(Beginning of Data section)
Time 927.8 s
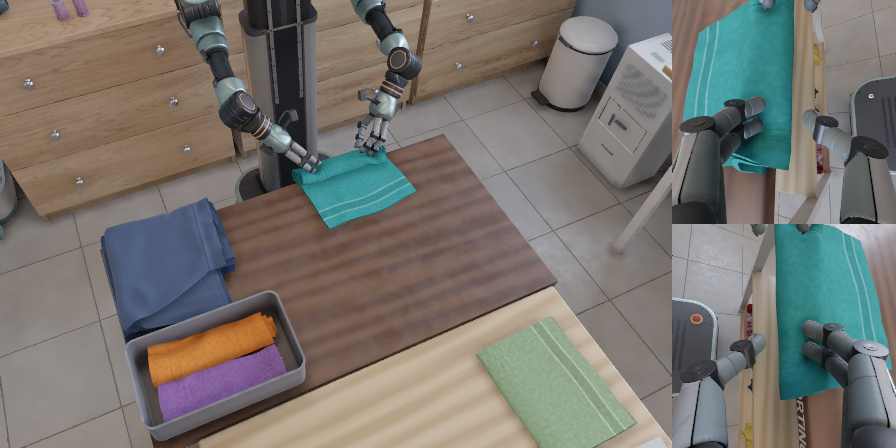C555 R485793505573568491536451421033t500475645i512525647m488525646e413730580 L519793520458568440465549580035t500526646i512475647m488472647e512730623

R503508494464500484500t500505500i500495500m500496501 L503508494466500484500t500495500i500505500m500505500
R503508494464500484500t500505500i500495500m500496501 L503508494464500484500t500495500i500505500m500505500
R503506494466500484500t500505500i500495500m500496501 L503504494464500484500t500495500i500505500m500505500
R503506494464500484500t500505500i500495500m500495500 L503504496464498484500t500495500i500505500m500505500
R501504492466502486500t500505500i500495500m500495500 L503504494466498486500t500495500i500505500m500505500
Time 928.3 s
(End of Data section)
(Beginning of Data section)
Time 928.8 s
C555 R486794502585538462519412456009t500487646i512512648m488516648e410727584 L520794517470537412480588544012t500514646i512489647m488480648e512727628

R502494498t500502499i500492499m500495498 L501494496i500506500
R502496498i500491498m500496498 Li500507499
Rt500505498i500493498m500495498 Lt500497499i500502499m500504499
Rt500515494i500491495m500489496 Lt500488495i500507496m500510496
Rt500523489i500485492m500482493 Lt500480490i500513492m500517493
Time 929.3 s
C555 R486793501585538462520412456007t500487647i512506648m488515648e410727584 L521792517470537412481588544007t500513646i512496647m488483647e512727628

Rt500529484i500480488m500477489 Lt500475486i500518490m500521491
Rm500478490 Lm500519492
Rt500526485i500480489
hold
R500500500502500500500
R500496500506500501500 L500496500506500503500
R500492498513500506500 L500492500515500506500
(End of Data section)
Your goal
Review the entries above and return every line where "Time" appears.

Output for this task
Time 927.8 s
Time 928.3 s
Time 928.8 s
Time 929.3 s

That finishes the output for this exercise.